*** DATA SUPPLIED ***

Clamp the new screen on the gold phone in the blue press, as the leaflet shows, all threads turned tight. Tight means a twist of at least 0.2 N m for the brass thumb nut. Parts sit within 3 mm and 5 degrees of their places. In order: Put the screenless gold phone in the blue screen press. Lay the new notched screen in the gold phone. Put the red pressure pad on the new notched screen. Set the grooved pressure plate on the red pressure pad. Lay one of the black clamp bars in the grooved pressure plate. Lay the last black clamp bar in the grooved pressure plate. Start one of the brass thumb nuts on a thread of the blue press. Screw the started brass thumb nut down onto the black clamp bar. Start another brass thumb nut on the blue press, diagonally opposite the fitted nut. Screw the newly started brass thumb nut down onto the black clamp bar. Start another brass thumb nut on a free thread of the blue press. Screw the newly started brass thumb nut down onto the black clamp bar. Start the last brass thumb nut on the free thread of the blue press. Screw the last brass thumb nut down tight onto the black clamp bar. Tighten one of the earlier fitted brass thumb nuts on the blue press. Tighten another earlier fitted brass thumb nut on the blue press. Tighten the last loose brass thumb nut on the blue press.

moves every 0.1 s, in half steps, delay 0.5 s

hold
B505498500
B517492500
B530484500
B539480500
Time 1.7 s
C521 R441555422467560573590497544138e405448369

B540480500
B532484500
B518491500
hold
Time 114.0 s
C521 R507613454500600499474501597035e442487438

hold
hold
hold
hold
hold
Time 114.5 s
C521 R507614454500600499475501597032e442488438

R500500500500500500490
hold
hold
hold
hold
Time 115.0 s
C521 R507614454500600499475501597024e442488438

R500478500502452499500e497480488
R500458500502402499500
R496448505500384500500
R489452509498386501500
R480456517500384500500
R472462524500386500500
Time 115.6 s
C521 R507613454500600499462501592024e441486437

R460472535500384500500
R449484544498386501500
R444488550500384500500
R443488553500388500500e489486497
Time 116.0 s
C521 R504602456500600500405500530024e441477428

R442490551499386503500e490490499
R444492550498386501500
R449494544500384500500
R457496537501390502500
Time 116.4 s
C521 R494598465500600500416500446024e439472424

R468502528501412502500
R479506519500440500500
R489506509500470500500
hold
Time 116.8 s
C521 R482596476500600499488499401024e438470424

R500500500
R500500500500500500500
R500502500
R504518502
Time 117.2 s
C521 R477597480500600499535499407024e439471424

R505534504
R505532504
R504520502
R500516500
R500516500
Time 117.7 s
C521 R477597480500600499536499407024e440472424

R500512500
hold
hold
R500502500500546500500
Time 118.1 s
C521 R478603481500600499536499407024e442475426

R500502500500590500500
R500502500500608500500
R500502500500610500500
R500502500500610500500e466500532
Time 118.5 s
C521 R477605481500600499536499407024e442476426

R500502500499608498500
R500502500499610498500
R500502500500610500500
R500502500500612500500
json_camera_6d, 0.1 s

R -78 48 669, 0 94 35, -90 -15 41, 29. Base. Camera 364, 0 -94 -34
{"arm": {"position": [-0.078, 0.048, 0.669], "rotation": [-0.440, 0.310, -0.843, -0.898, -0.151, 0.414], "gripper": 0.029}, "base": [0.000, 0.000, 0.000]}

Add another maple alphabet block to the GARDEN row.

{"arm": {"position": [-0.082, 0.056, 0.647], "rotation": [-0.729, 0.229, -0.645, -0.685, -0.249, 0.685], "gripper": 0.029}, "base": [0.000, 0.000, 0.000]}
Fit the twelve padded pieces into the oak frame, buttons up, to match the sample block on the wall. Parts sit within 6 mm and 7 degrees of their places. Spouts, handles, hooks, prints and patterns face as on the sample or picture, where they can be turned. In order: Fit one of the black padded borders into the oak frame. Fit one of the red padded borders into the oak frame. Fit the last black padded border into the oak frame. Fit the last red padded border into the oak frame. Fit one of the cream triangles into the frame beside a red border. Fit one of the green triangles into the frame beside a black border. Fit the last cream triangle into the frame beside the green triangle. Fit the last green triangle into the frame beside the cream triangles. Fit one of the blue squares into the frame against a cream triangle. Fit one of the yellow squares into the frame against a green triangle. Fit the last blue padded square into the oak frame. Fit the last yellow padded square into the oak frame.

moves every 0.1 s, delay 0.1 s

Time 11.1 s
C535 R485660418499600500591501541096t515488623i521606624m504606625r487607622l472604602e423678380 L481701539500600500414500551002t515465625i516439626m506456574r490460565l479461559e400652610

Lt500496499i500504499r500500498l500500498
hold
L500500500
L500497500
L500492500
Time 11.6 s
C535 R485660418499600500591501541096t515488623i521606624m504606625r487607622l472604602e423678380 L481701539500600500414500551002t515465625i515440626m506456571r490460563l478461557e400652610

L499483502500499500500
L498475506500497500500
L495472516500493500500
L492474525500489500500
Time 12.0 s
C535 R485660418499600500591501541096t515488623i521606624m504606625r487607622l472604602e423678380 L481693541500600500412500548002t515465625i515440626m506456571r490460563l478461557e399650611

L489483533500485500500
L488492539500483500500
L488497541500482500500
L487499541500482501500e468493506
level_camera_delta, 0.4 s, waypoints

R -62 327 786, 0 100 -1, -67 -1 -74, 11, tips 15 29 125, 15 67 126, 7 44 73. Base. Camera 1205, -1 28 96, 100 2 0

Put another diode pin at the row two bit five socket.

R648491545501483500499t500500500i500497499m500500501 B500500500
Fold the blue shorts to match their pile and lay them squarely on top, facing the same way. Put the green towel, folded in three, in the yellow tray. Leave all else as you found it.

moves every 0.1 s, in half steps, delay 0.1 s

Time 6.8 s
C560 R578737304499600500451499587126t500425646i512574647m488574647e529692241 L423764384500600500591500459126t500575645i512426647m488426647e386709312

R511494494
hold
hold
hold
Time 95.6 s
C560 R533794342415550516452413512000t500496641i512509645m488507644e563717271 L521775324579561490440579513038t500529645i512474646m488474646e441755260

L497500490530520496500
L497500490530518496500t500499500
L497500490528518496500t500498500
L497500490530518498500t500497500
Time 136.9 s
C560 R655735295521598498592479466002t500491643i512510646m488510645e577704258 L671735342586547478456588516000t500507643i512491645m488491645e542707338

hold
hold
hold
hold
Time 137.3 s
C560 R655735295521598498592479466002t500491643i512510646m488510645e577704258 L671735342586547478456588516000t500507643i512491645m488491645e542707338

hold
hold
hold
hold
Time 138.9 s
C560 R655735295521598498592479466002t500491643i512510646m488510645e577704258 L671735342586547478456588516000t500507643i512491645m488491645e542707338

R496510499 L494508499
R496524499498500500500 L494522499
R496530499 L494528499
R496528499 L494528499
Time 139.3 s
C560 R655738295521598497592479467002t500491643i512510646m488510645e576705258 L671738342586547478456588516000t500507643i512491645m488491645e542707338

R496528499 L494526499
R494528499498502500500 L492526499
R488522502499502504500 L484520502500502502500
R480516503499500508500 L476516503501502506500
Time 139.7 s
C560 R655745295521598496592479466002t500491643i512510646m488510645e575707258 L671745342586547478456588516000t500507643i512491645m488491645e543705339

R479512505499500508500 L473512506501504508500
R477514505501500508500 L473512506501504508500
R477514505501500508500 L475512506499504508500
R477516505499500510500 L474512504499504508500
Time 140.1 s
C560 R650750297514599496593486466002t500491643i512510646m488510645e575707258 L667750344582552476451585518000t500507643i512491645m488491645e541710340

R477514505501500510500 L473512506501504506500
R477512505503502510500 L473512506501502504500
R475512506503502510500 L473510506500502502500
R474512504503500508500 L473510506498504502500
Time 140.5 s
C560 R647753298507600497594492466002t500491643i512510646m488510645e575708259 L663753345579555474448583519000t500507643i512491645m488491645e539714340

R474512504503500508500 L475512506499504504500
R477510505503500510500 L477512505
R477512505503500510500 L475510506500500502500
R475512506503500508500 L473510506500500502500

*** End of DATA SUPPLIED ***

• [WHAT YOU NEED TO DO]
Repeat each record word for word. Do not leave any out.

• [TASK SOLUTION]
Clamp the new screen on the gold phone in the blue press, as the leaflet shows, all threads turned tight. Tight means a twist of at least 0.2 N m for the brass thumb nut. Parts sit within 3 mm and 5 degrees of their places. In order: Put the screenless gold phone in the blue screen press. Lay the new notched screen in the gold phone. Put the red pressure pad on the new notched screen. Set the grooved pressure plate on the red pressure pad. Lay one of the black clamp bars in the grooved pressure plate. Lay the last black clamp bar in the grooved pressure plate. Start one of the brass thumb nuts on a thread of the blue press. Screw the started brass thumb nut down onto the black clamp bar. Start another brass thumb nut on the blue press, diagonally opposite the fitted nut. Screw the newly started brass thumb nut down onto the black clamp bar. Start another brass thumb nut on a free thread of the blue press. Screw the newly started brass thumb nut down onto the black clamp bar. Start the last brass thumb nut on the free thread of the blue press. Screw the last brass thumb nut down tight onto the black clamp bar. Tighten one of the earlier fitted brass thumb nuts on the blue press. Tighten another earlier fitted brass thumb nut on the blue press. Tighten the last loose brass thumb nut on the blue press.

moves every 0.1 s, in half steps, delay 0.5 s

hold
B505498500
B517492500
B530484500
B539480500
Time 1.7 s
C521 R441555422467560573590497544138e405448369

B540480500
B532484500
B518491500
hold
Time 114.0 s
C521 R507613454500600499474501597035e442487438

hold
hold
hold
hold
hold
Time 114.5 s
C521 R507614454500600499475501597032e442488438

R500500500500500500490
hold
hold
hold
hold
Time 115.0 s
C521 R507614454500600499475501597024e442488438

R500478500502452499500e497480488
R500458500502402499500
R496448505500384500500
R489452509498386501500
R480456517500384500500
R472462524500386500500
Time 115.6 s
C521 R507613454500600499462501592024e441486437

R460472535500384500500
R449484544498386501500
R444488550500384500500
R443488553500388500500e489486497
Time 116.0 s
C521 R504602456500600500405500530024e441477428

R442490551499386503500e490490499
R444492550498386501500
R449494544500384500500
R457496537501390502500
Time 116.4 s
C521 R494598465500600500416500446024e439472424

R468502528501412502500
R479506519500440500500
R489506509500470500500
hold
Time 116.8 s
C521 R482596476500600499488499401024e438470424

R500500500
R500500500500500500500
R500502500
R504518502
Time 117.2 s
C521 R477597480500600499535499407024e439471424

R505534504
R505532504
R504520502
R500516500
R500516500
Time 117.7 s
C521 R477597480500600499536499407024e440472424

R500512500
hold
hold
R500502500500546500500
Time 118.1 s
C521 R478603481500600499536499407024e442475426

R500502500500590500500
R500502500500608500500
R500502500500610500500
R500502500500610500500e466500532
Time 118.5 s
C521 R477605481500600499536499407024e442476426

R500502500499608498500
R500502500499610498500
R500502500500610500500
R500502500500612500500
json_camera_6d, 0.1 s

R -78 48 669, 0 94 35, -90 -15 41, 29. Base. Camera 364, 0 -94 -34
{"arm": {"position": [-0.078, 0.048, 0.669], "rotation": [-0.440, 0.310, -0.843, -0.898, -0.151, 0.414], "gripper": 0.029}, "base": [0.000, 0.000, 0.000]}

Add another maple alphabet block to the GARDEN row.

{"arm": {"position": [-0.082, 0.056, 0.647], "rotation": [-0.729, 0.229, -0.645, -0.685, -0.249, 0.685], "gripper": 0.029}, "base": [0.000, 0.000, 0.000]}
Fit the twelve padded pieces into the oak frame, buttons up, to match the sample block on the wall. Parts sit within 6 mm and 7 degrees of their places. Spouts, handles, hooks, prints and patterns face as on the sample or picture, where they can be turned. In order: Fit one of the black padded borders into the oak frame. Fit one of the red padded borders into the oak frame. Fit the last black padded border into the oak frame. Fit the last red padded border into the oak frame. Fit one of the cream triangles into the frame beside a red border. Fit one of the green triangles into the frame beside a black border. Fit the last cream triangle into the frame beside the green triangle. Fit the last green triangle into the frame beside the cream triangles. Fit one of the blue squares into the frame against a cream triangle. Fit one of the yellow squares into the frame against a green triangle. Fit the last blue padded square into the oak frame. Fit the last yellow padded square into the oak frame.

moves every 0.1 s, delay 0.1 s

Time 11.1 s
C535 R485660418499600500591501541096t515488623i521606624m504606625r487607622l472604602e423678380 L481701539500600500414500551002t515465625i516439626m506456574r490460565l479461559e400652610

Lt500496499i500504499r500500498l500500498
hold
L500500500
L500497500
L500492500
Time 11.6 s
C535 R485660418499600500591501541096t515488623i521606624m504606625r487607622l472604602e423678380 L481701539500600500414500551002t515465625i515440626m506456571r490460563l478461557e400652610

L499483502500499500500
L498475506500497500500
L495472516500493500500
L492474525500489500500
Time 12.0 s
C535 R485660418499600500591501541096t515488623i521606624m504606625r487607622l472604602e423678380 L481693541500600500412500548002t515465625i515440626m506456571r490460563l478461557e399650611

L489483533500485500500
L488492539500483500500
L488497541500482500500
L487499541500482501500e468493506
level_camera_delta, 0.4 s, waypoints

R -62 327 786, 0 100 -1, -67 -1 -74, 11, tips 15 29 125, 15 67 126, 7 44 73. Base. Camera 1205, -1 28 96, 100 2 0

Put another diode pin at the row two bit five socket.

R648491545501483500499t500500500i500497499m500500501 B500500500
Fold the blue shorts to match their pile and lay them squarely on top, facing the same way. Put the green towel, folded in three, in the yellow tray. Leave all else as you found it.

moves every 0.1 s, in half steps, delay 0.1 s

Time 6.8 s
C560 R578737304499600500451499587126t500425646i512574647m488574647e529692241 L423764384500600500591500459126t500575645i512426647m488426647e386709312

R511494494
hold
hold
hold
Time 95.6 s
C560 R533794342415550516452413512000t500496641i512509645m488507644e563717271 L521775324579561490440579513038t500529645i512474646m488474646e441755260

L497500490530520496500
L497500490530518496500t500499500
L497500490528518496500t500498500
L497500490530518498500t500497500
Time 136.9 s
C560 R655735295521598498592479466002t500491643i512510646m488510645e577704258 L671735342586547478456588516000t500507643i512491645m488491645e542707338

hold
hold
hold
hold
Time 137.3 s
C560 R655735295521598498592479466002t500491643i512510646m488510645e577704258 L671735342586547478456588516000t500507643i512491645m488491645e542707338

hold
hold
hold
hold
Time 138.9 s
C560 R655735295521598498592479466002t500491643i512510646m488510645e577704258 L671735342586547478456588516000t500507643i512491645m488491645e542707338

R496510499 L494508499
R496524499498500500500 L494522499
R496530499 L494528499
R496528499 L494528499
Time 139.3 s
C560 R655738295521598497592479467002t500491643i512510646m488510645e576705258 L671738342586547478456588516000t500507643i512491645m488491645e542707338

R496528499 L494526499
R494528499498502500500 L492526499
R488522502499502504500 L484520502500502502500
R480516503499500508500 L476516503501502506500
Time 139.7 s
C560 R655745295521598496592479466002t500491643i512510646m488510645e575707258 L671745342586547478456588516000t500507643i512491645m488491645e543705339

R479512505499500508500 L473512506501504508500
R477514505501500508500 L473512506501504508500
R477514505501500508500 L475512506499504508500
R477516505499500510500 L474512504499504508500
Time 140.1 s
C560 R650750297514599496593486466002t500491643i512510646m488510645e575707258 L667750344582552476451585518000t500507643i512491645m488491645e541710340

R477514505501500510500 L473512506501504506500
R477512505503502510500 L473512506501502504500
R475512506503502510500 L473510506500502502500
R474512504503500508500 L473510506498504502500
Time 140.5 s
C560 R647753298507600497594492466002t500491643i512510646m488510645e575708259 L663753345579555474448583519000t500507643i512491645m488491645e539714340

R474512504503500508500 L475512506499504504500
R477510505503500510500 L477512505
R477512505503500510500 L475510506500500502500
R475512506503500508500 L473510506500500502500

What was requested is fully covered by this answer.